The voters in question live mainly in Eastham, a small, fractured district of the Wirral overlooking the Mersey, and one so far largely ignored in the frantic coverage of the constituency.

Known at the turn of the century as the Richmond of the Mersey for its attractive waterside landscape, Eastham has become the Lib Dems' sole strong- hold in Wirral South, and was largely responsible for the 6,581 votes the party managed at the last general election. But this support could collapse come polling day because the Lib-Dems are seen as running a lacklustre campaign with a third-choice candidate from Liverpool.

Eastham's electorate is now being eyed greedily by Labour, acutely aware that to overturn an 8,000-plus Conservative majority they need all the anti-Tory support they can muster.

Ironically for a party which fears the Ashdown threat in a number of key seats, the Tories, too, are worried - by what they see as a sluggish start to the Lib-Dem campaign. "They seem to have put up the white flag. We have seen very little of them," says Tory candidate, Les Byrom. The real Tory fear is that if the Lib-Dems voters desert the party it will be to Labour's likeable candidate, Ben Chapman.

The Lib-Dems have not started well. When their preferred candidate, Phil Gilchrist, declined to enter the race, they chose Neil Thomas, chief executive of a training organisation. But he withdrew after a legal row with his employers.
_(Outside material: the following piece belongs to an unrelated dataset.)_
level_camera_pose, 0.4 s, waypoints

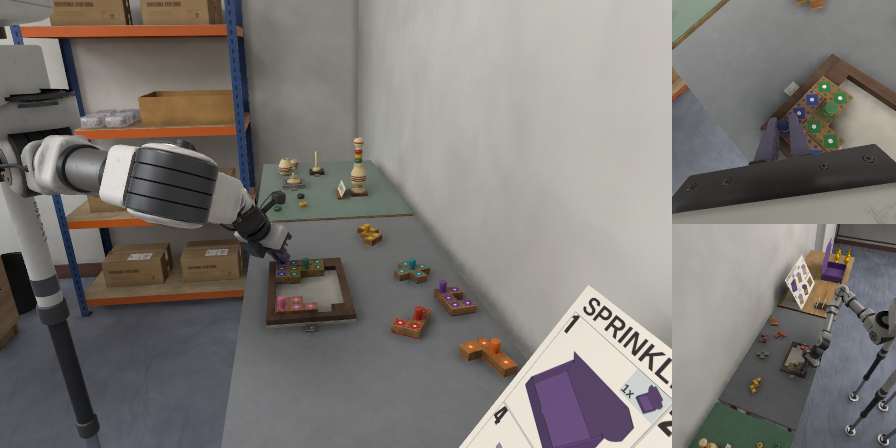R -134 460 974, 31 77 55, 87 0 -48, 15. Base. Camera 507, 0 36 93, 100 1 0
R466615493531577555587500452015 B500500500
Finally, Flo Clucas, a prominent councillor across the Mersey, stepped in. She is indignant at the "white flag" jibe, and at a Tory suggestion that she is fighting a single-issue campaign on war pensions. "If anything, it's the Conservatives who have only one issue - with grammar schools," she says, referring to endless attempts to put Labour on the spot over the future of two local selective schools. "Health, the police and standards in education are the issues that people care about."

Mrs Clucas is quick to reject the old claim that in a by-election so close to a national poll, a Lib-Dem vote is a wasted one. "If you want to change the Government and compel the Labour Party to spend more money on education, then the way to vote is for the Liberal Democrats."

So far she says she is encouraged by the doorstep response. But Labourites and Tories feel she could suffer from the "Liverpool factor" and lose supporters through her association with this city; a link underlined on Friday when Liverpool MP David Alton turned up to back her campaign. Certainly Mrs Clucas, an education tutor at Liverpool Hope University, is far better known there, where she is deputy leader of the party's council group.

Labour activists have moved in fast, setting up a campaign outpost in the heart of Liberal Democrat territory. They know that despite media expectations of a spectacular win, Wirral South has a solid Tory vote of almost 25,000 at each election, more than half the overall vote. Mr Chapman believes the message is getting across. On the Mill Park estate - full of "aspirant classes" - it seems the Lib-Dems may be losing to Labour. But analysis of the Eastham ward, which has at least three distinct areas, is difficult.